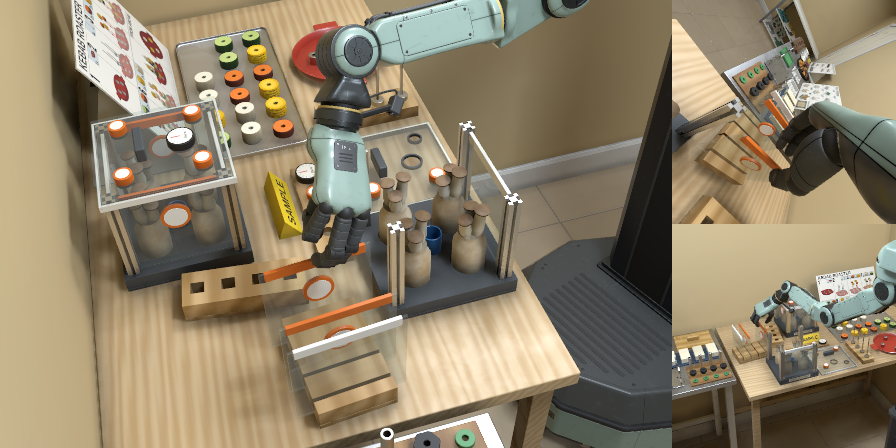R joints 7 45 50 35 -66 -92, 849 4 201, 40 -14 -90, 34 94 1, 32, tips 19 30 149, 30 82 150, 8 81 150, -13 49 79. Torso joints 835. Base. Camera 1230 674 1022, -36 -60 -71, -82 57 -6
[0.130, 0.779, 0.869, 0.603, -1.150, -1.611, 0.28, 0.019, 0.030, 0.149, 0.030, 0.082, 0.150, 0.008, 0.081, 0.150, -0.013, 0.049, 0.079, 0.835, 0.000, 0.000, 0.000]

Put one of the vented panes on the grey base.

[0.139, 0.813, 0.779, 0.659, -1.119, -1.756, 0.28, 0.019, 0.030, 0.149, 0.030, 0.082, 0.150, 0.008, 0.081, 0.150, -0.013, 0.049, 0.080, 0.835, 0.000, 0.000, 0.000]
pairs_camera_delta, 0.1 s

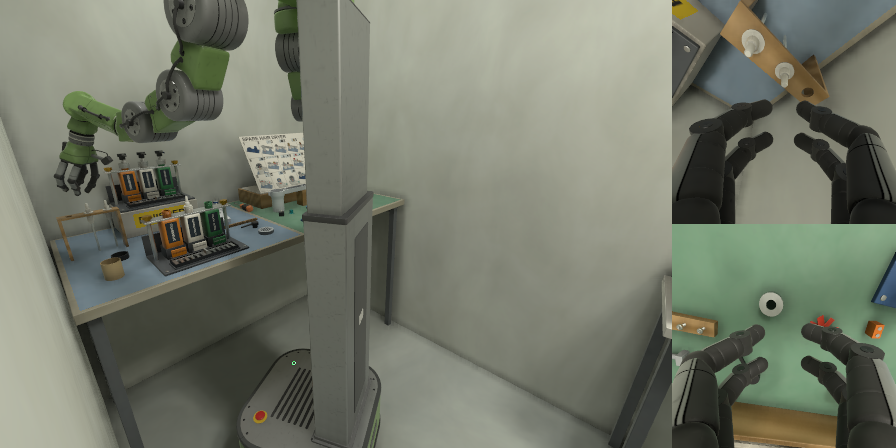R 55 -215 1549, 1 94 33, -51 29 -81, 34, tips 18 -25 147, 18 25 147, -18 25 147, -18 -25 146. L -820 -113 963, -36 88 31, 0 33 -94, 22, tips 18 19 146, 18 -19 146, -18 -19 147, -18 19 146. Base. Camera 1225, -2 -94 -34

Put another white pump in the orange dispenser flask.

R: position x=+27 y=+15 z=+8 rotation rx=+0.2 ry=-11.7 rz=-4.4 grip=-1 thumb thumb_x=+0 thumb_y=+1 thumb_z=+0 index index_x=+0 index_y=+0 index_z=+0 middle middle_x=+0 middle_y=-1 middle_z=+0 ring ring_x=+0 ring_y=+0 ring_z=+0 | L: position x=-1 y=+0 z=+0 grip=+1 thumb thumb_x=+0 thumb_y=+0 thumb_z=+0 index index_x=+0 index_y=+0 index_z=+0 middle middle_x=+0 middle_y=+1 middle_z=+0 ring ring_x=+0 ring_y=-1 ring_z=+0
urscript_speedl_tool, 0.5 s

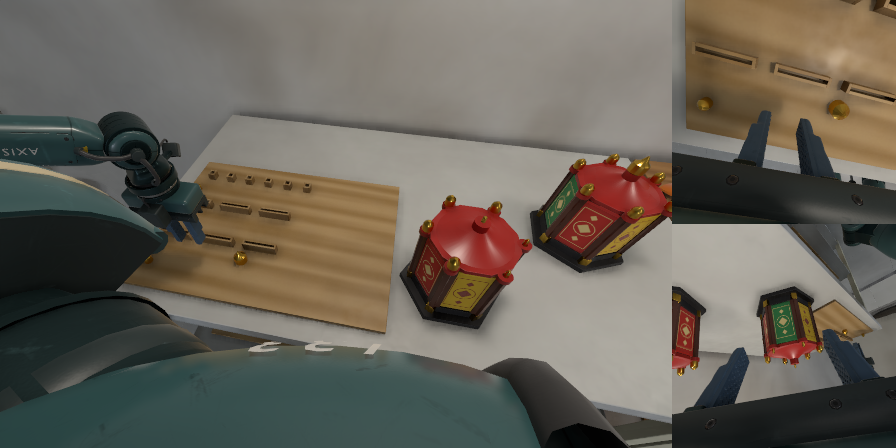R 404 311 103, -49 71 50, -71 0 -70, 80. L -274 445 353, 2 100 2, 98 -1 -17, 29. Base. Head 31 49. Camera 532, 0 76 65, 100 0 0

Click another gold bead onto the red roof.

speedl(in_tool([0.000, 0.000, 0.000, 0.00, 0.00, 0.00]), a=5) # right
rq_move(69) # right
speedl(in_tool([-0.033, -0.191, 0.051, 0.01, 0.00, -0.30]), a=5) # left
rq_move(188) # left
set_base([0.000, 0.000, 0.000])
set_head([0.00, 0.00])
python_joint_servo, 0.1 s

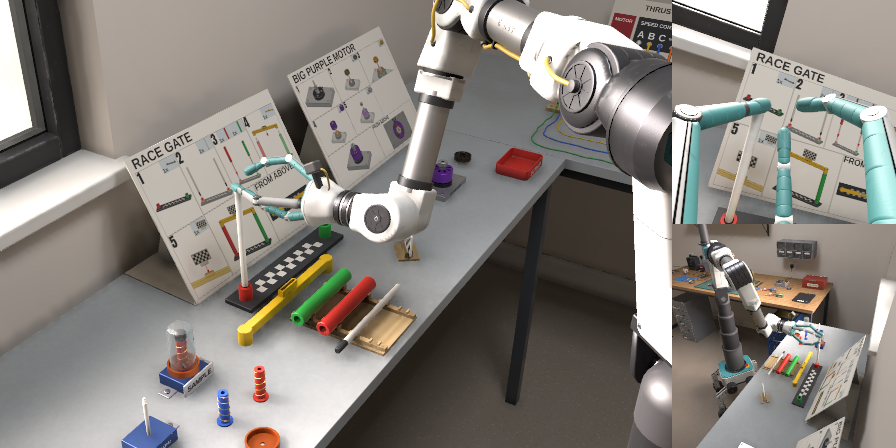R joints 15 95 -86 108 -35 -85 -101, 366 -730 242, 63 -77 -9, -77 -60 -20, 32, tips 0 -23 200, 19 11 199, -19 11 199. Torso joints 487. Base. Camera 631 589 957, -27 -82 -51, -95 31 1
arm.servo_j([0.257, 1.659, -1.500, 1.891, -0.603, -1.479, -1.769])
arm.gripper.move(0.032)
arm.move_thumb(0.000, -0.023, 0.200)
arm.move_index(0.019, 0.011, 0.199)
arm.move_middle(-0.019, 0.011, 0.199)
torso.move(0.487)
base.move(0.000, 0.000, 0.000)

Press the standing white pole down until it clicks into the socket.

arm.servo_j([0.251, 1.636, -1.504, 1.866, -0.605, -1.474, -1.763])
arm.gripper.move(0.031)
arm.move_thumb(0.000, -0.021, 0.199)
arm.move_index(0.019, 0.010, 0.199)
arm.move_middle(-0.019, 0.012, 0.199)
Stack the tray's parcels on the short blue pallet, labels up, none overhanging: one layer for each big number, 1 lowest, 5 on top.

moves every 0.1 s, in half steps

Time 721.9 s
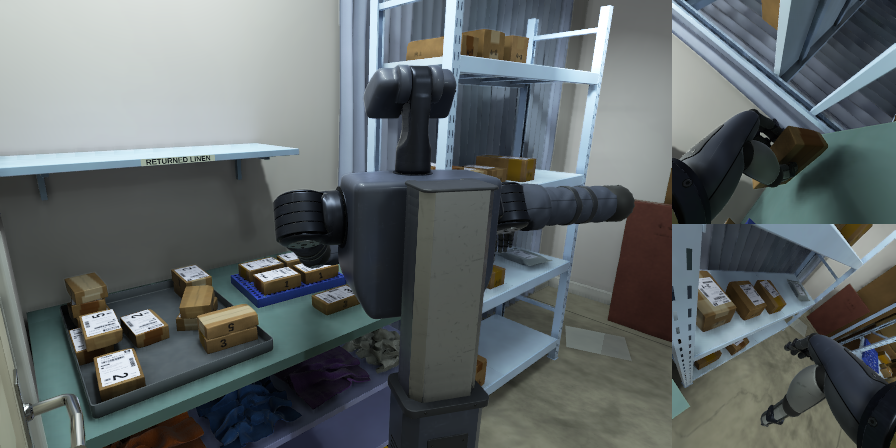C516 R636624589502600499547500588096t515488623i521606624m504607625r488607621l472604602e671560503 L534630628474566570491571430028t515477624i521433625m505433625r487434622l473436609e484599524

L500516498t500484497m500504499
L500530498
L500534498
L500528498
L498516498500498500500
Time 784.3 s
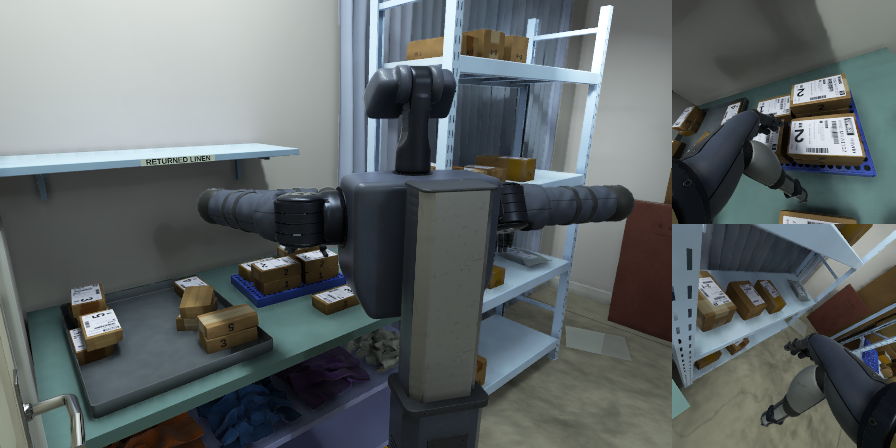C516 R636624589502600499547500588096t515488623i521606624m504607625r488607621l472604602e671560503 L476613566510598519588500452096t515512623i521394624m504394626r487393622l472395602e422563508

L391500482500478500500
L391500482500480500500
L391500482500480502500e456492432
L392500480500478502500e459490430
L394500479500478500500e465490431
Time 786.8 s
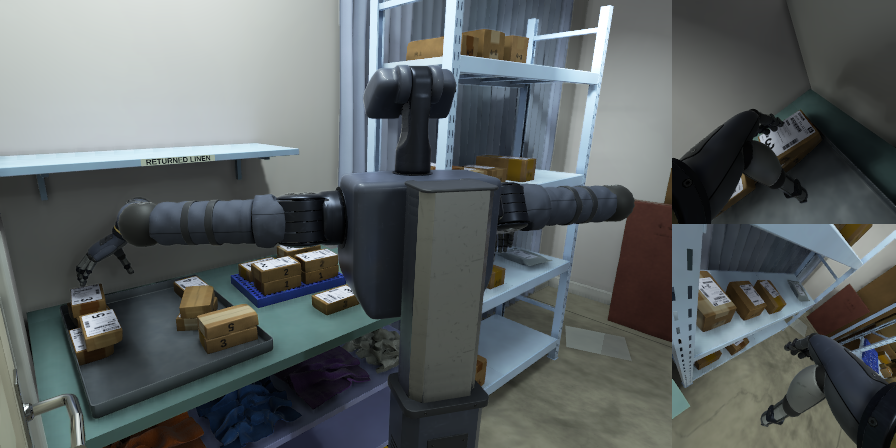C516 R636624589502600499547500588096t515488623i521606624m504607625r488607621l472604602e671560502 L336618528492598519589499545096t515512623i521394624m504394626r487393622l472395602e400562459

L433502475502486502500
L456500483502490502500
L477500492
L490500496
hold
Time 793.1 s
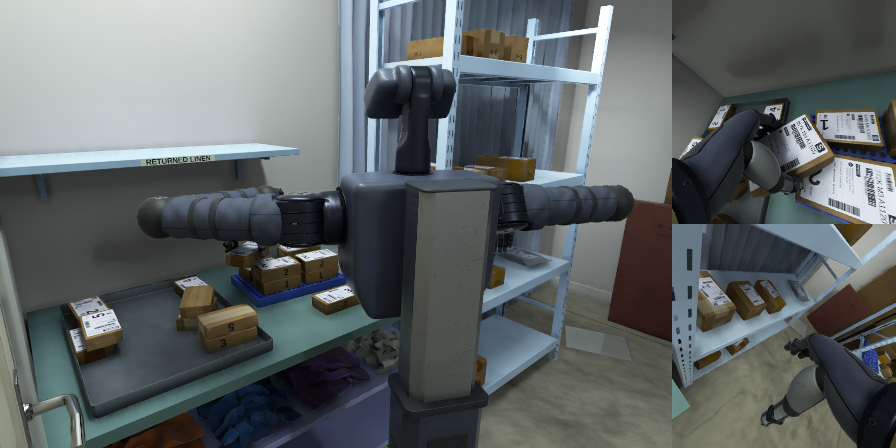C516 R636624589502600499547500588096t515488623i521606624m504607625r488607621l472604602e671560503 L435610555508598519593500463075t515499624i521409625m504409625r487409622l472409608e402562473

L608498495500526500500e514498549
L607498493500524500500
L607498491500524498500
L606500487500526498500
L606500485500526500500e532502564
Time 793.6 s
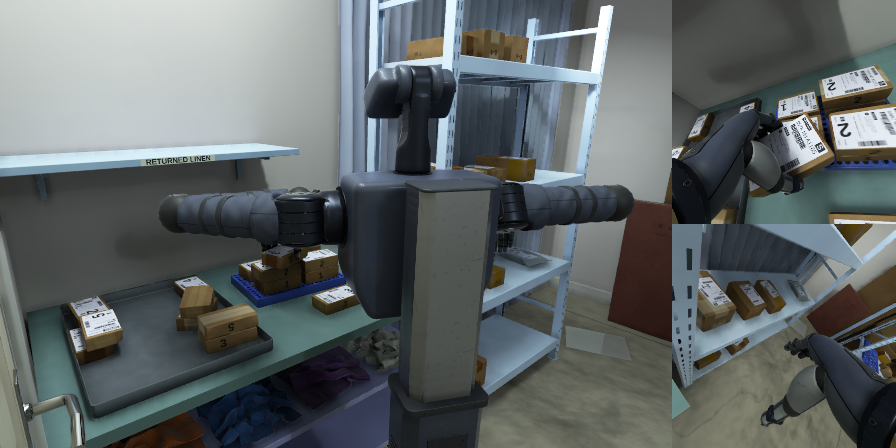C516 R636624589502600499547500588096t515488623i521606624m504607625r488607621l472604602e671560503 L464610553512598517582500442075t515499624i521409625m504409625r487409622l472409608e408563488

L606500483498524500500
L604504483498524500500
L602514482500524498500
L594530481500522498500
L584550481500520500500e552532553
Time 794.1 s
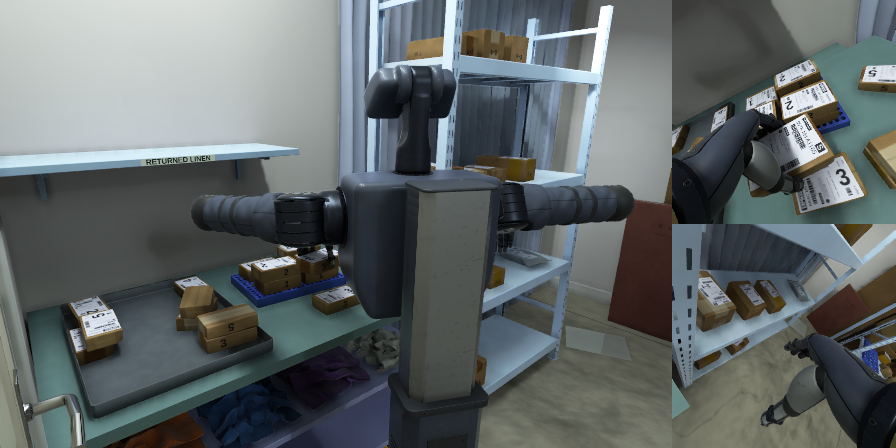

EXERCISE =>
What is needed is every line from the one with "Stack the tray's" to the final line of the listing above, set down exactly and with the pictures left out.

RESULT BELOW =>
Stack the tray's parcels on the short blue pallet, labels up, none overhanging: one layer for each big number, 1 lowest, 5 on top.

moves every 0.1 s, in half steps

Time 721.9 s
C516 R636624589502600499547500588096t515488623i521606624m504607625r488607621l472604602e671560503 L534630628474566570491571430028t515477624i521433625m505433625r487434622l473436609e484599524

L500516498t500484497m500504499
L500530498
L500534498
L500528498
L498516498500498500500
Time 784.3 s
C516 R636624589502600499547500588096t515488623i521606624m504607625r488607621l472604602e671560503 L476613566510598519588500452096t515512623i521394624m504394626r487393622l472395602e422563508

L391500482500478500500
L391500482500480500500
L391500482500480502500e456492432
L392500480500478502500e459490430
L394500479500478500500e465490431
Time 786.8 s
C516 R636624589502600499547500588096t515488623i521606624m504607625r488607621l472604602e671560502 L336618528492598519589499545096t515512623i521394624m504394626r487393622l472395602e400562459

L433502475502486502500
L456500483502490502500
L477500492
L490500496
hold
Time 793.1 s
C516 R636624589502600499547500588096t515488623i521606624m504607625r488607621l472604602e671560503 L435610555508598519593500463075t515499624i521409625m504409625r487409622l472409608e402562473

L608498495500526500500e514498549
L607498493500524500500
L607498491500524498500
L606500487500526498500
L606500485500526500500e532502564
Time 793.6 s
C516 R636624589502600499547500588096t515488623i521606624m504607625r488607621l472604602e671560503 L464610553512598517582500442075t515499624i521409625m504409625r487409622l472409608e408563488

L606500483498524500500
L604504483498524500500
L602514482500524498500
L594530481500522498500
L584550481500520500500e552532553
Time 794.1 s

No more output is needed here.